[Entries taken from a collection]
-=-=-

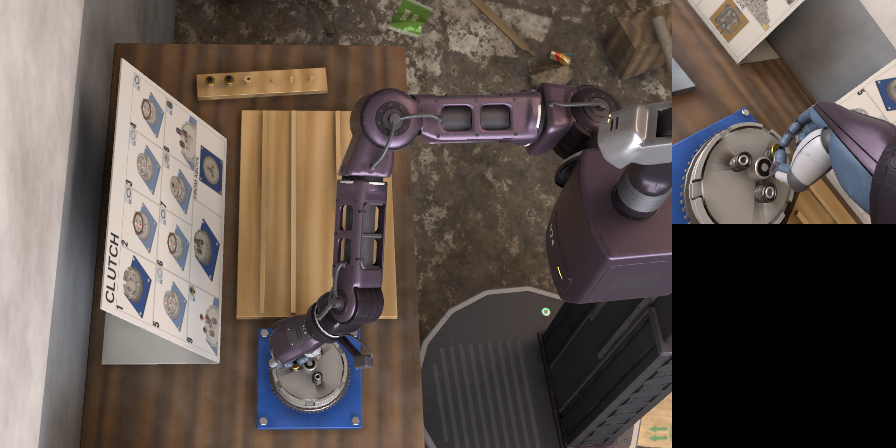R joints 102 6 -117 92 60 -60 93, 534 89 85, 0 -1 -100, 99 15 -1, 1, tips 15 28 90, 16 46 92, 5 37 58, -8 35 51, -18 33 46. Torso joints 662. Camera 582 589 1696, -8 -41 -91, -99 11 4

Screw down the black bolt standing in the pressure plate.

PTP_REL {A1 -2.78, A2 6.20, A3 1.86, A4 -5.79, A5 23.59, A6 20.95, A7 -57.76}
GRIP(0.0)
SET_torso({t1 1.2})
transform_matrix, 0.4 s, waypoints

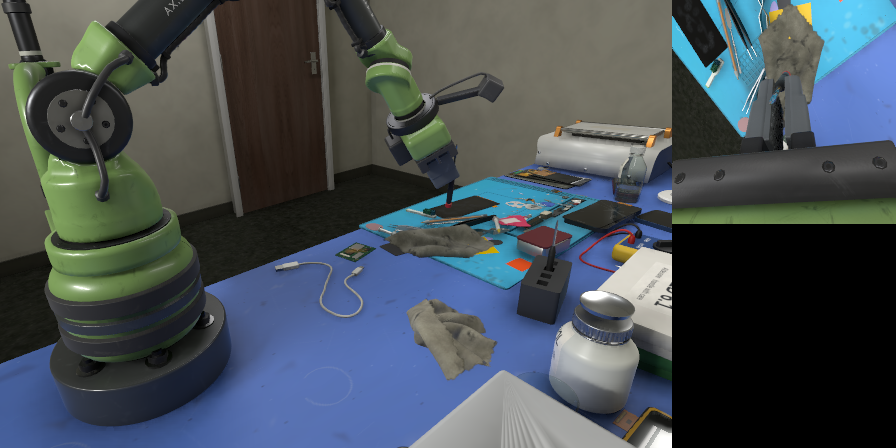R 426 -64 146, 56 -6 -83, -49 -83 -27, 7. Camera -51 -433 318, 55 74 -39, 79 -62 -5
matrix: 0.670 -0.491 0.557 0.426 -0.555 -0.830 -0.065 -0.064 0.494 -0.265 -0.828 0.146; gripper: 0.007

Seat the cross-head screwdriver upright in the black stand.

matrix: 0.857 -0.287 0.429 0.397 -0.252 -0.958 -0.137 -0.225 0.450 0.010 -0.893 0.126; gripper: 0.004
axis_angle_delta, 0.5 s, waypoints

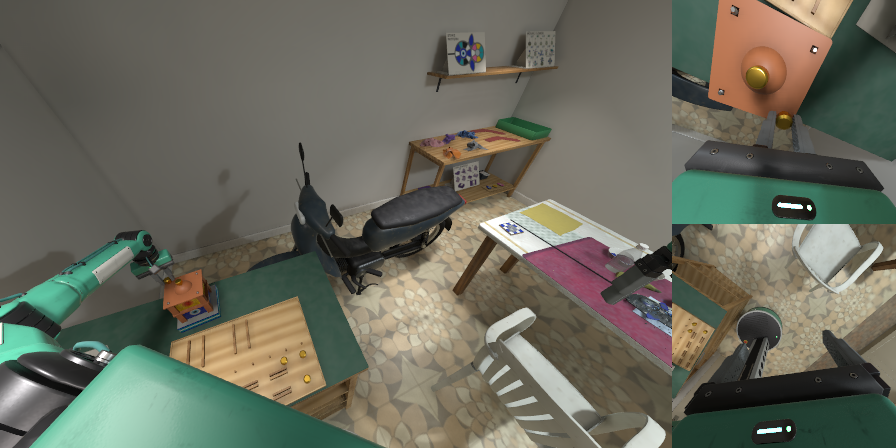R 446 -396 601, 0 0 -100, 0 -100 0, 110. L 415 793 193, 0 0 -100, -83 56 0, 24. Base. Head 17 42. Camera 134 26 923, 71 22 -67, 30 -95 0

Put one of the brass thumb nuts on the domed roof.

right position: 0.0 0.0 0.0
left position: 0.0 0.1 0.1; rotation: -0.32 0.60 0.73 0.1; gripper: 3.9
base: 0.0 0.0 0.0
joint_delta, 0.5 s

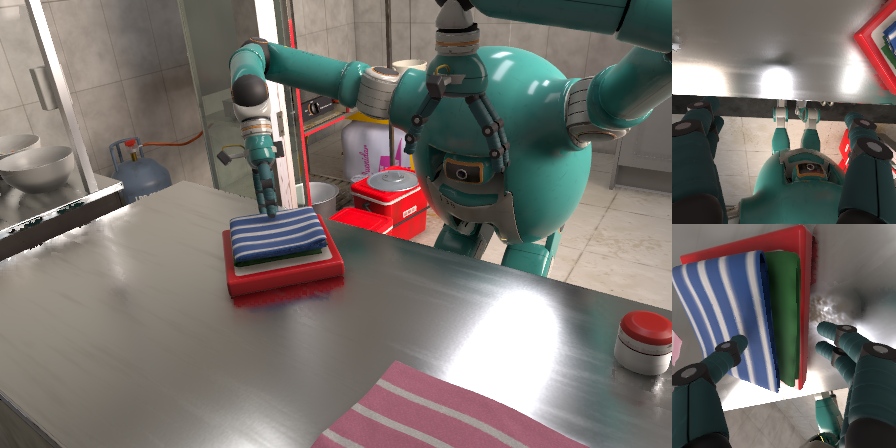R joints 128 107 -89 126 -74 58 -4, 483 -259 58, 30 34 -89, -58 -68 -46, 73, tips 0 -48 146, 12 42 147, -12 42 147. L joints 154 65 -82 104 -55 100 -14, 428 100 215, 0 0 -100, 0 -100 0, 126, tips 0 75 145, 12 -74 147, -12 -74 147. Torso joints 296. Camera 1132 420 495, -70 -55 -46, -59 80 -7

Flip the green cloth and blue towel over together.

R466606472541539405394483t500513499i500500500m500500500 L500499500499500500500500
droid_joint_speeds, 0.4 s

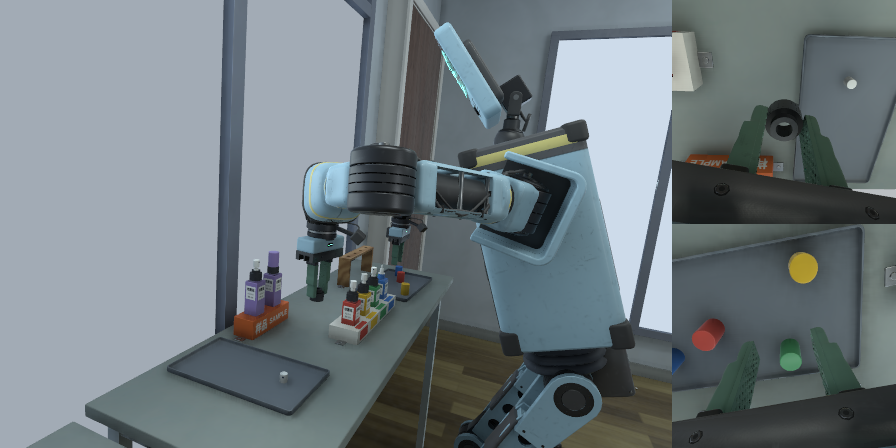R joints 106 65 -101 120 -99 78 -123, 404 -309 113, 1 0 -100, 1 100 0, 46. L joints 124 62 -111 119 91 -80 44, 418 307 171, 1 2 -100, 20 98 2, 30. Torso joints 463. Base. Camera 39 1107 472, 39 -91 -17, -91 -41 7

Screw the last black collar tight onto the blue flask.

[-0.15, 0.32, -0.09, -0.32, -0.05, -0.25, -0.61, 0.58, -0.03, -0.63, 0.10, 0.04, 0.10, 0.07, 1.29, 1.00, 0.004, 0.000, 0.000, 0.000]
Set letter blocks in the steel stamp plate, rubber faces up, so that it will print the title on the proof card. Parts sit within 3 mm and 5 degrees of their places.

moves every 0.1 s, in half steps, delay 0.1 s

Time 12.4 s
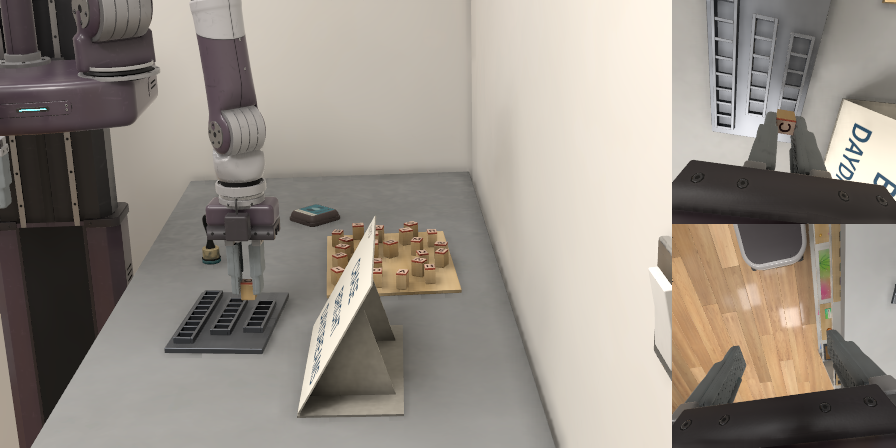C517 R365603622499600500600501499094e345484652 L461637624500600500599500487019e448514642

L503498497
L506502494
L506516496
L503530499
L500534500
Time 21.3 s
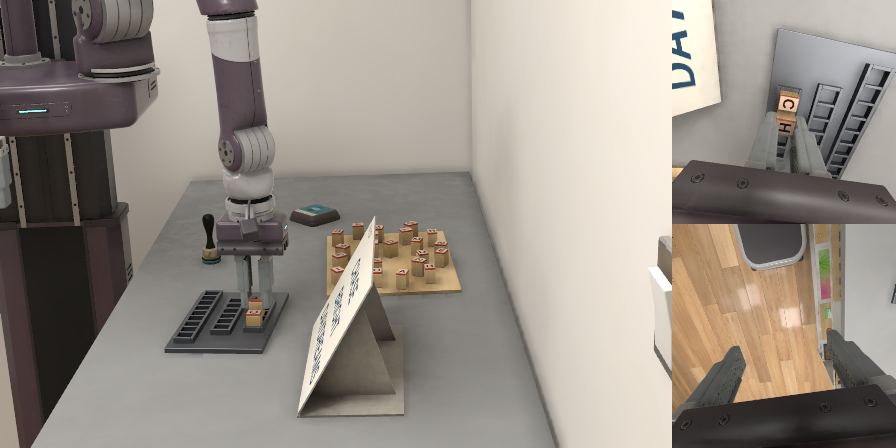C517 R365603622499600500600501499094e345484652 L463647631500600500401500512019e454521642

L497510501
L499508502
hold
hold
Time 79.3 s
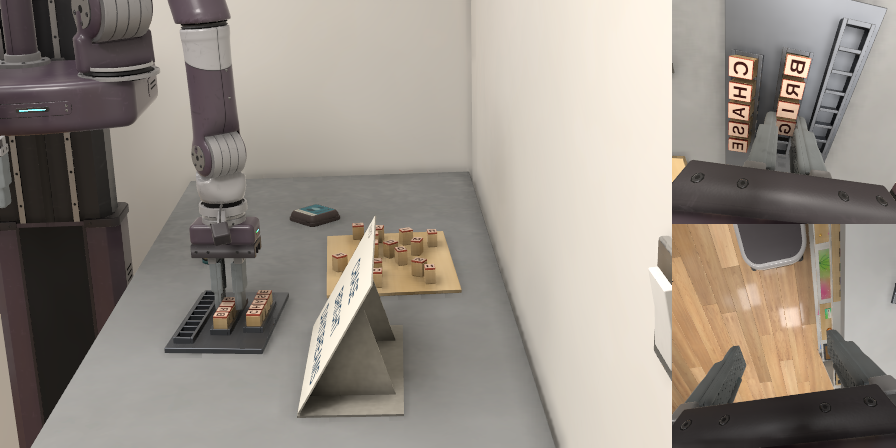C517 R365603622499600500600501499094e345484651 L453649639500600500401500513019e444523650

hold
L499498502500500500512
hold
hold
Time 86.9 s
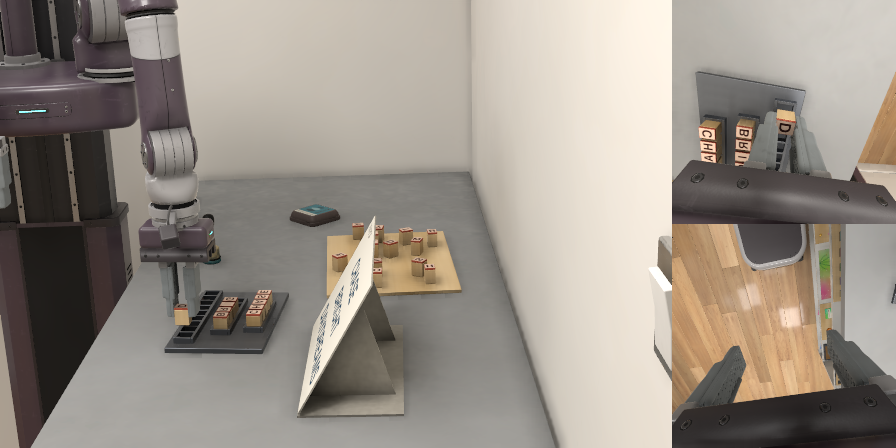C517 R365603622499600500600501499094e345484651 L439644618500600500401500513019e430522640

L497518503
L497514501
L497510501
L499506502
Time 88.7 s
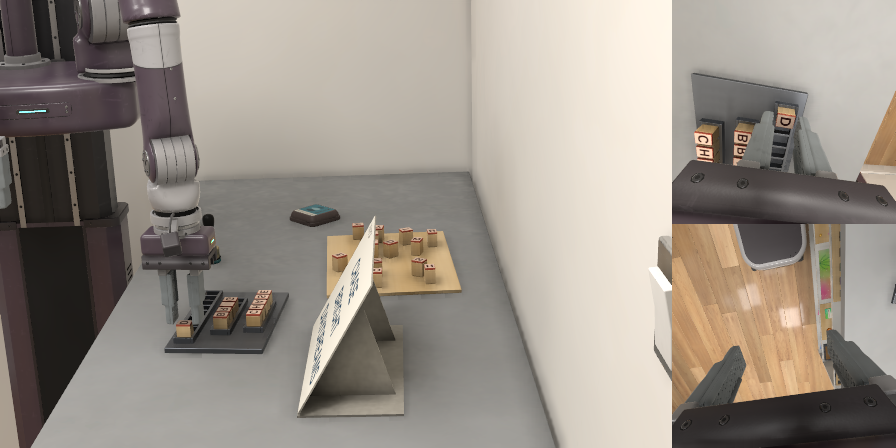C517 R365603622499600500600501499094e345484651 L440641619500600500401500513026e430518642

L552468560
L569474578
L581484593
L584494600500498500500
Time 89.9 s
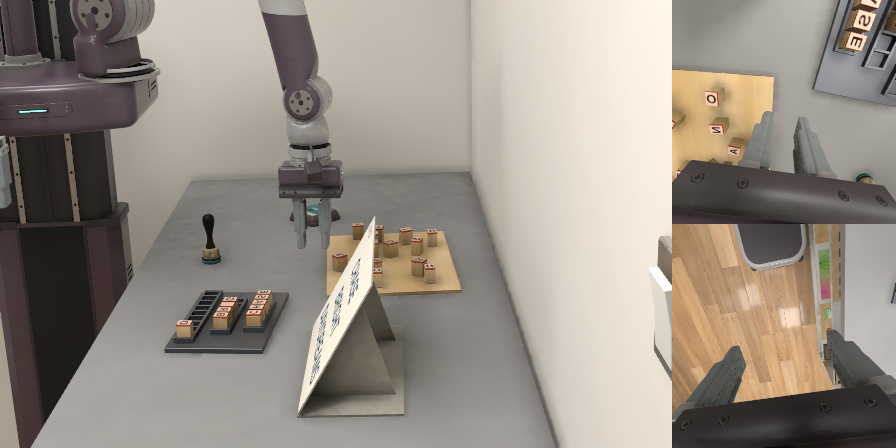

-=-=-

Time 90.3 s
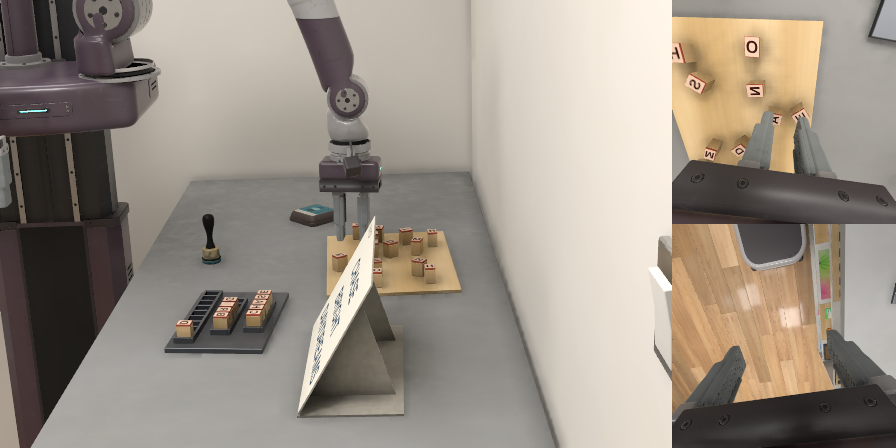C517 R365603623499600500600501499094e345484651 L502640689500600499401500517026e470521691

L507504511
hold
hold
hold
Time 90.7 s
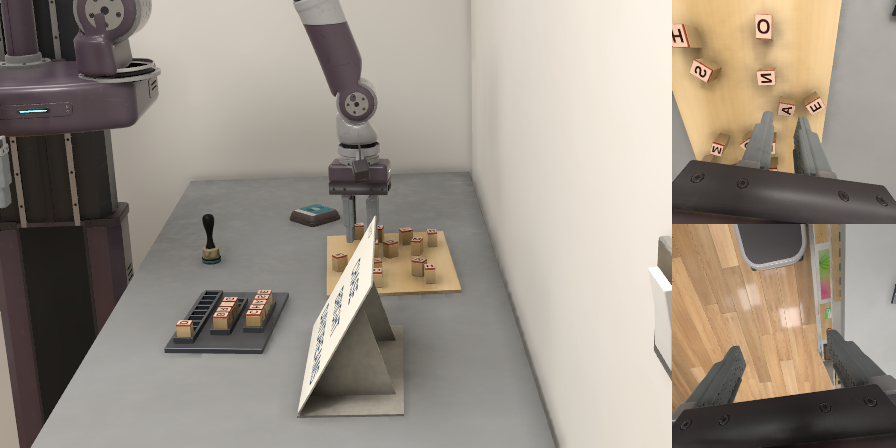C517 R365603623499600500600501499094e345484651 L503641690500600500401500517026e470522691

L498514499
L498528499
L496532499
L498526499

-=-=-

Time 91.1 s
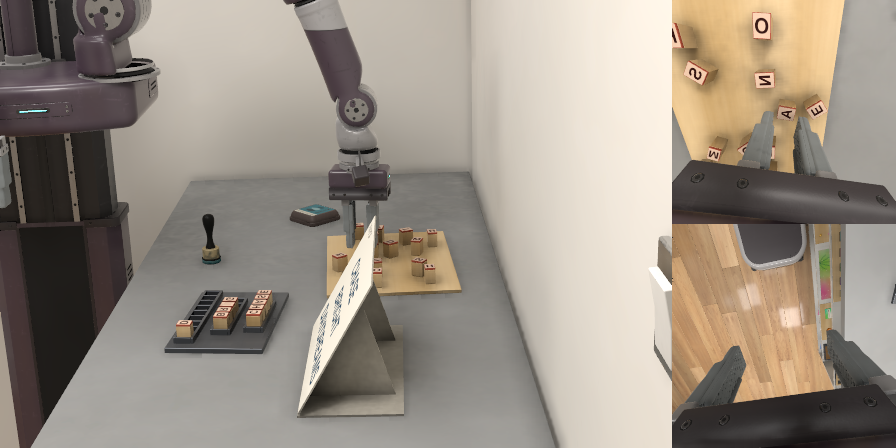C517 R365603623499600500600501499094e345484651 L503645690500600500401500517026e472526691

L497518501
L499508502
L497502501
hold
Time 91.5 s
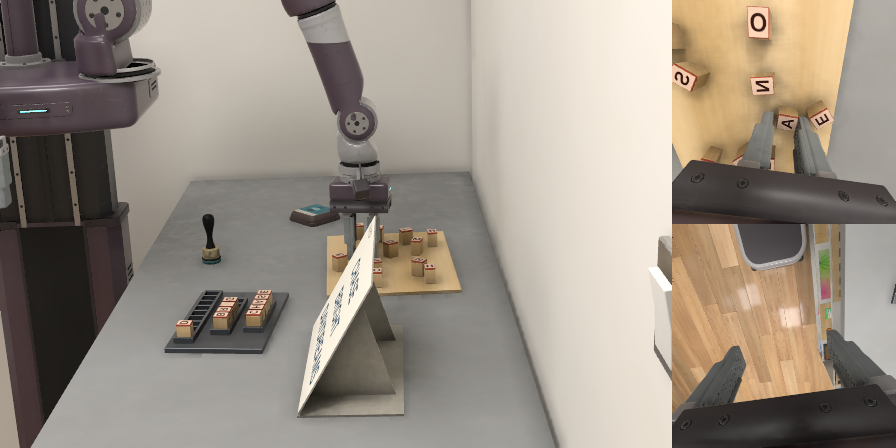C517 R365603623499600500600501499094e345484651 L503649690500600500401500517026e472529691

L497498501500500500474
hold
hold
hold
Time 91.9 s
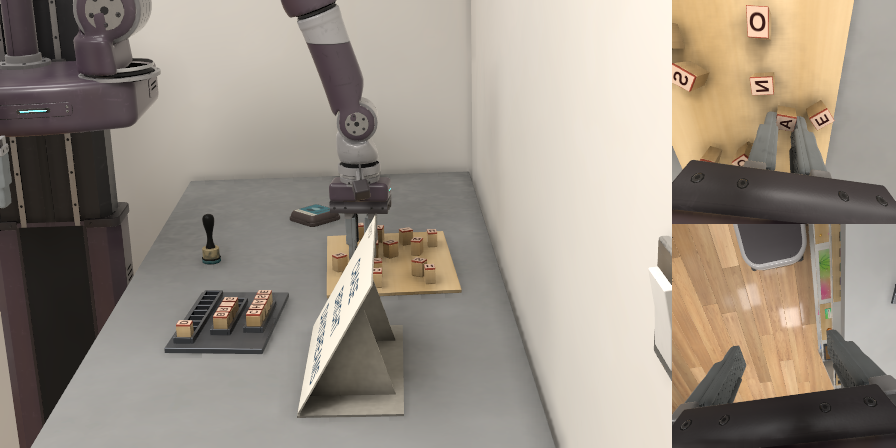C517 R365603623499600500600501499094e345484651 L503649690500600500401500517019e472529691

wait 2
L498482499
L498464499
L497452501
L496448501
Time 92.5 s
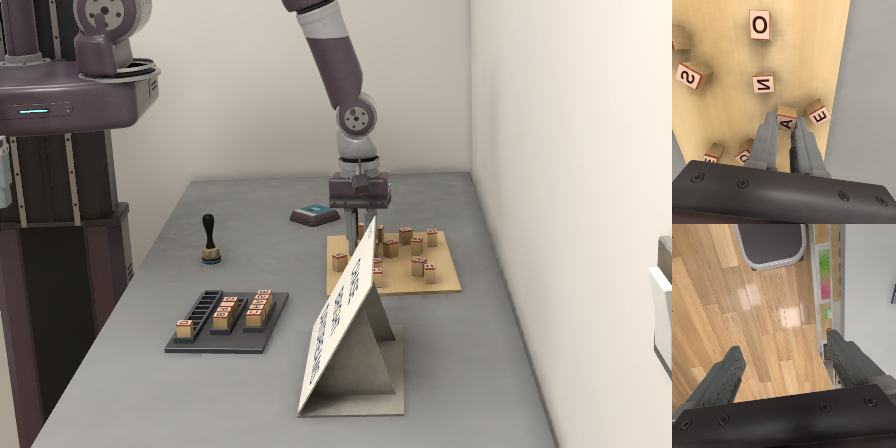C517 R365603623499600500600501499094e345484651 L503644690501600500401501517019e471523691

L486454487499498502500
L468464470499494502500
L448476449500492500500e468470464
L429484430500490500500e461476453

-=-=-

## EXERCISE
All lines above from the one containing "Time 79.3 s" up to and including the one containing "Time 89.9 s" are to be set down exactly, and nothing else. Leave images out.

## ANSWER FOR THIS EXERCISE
Time 79.3 s
C517 R365603622499600500600501499094e345484651 L453649639500600500401500513019e444523650

hold
L499498502500500500512
hold
hold
Time 86.9 s
C517 R365603622499600500600501499094e345484651 L439644618500600500401500513019e430522640

L497518503
L497514501
L497510501
L499506502
Time 88.7 s
C517 R365603622499600500600501499094e345484651 L440641619500600500401500513026e430518642

L552468560
L569474578
L581484593
L584494600500498500500
Time 89.9 s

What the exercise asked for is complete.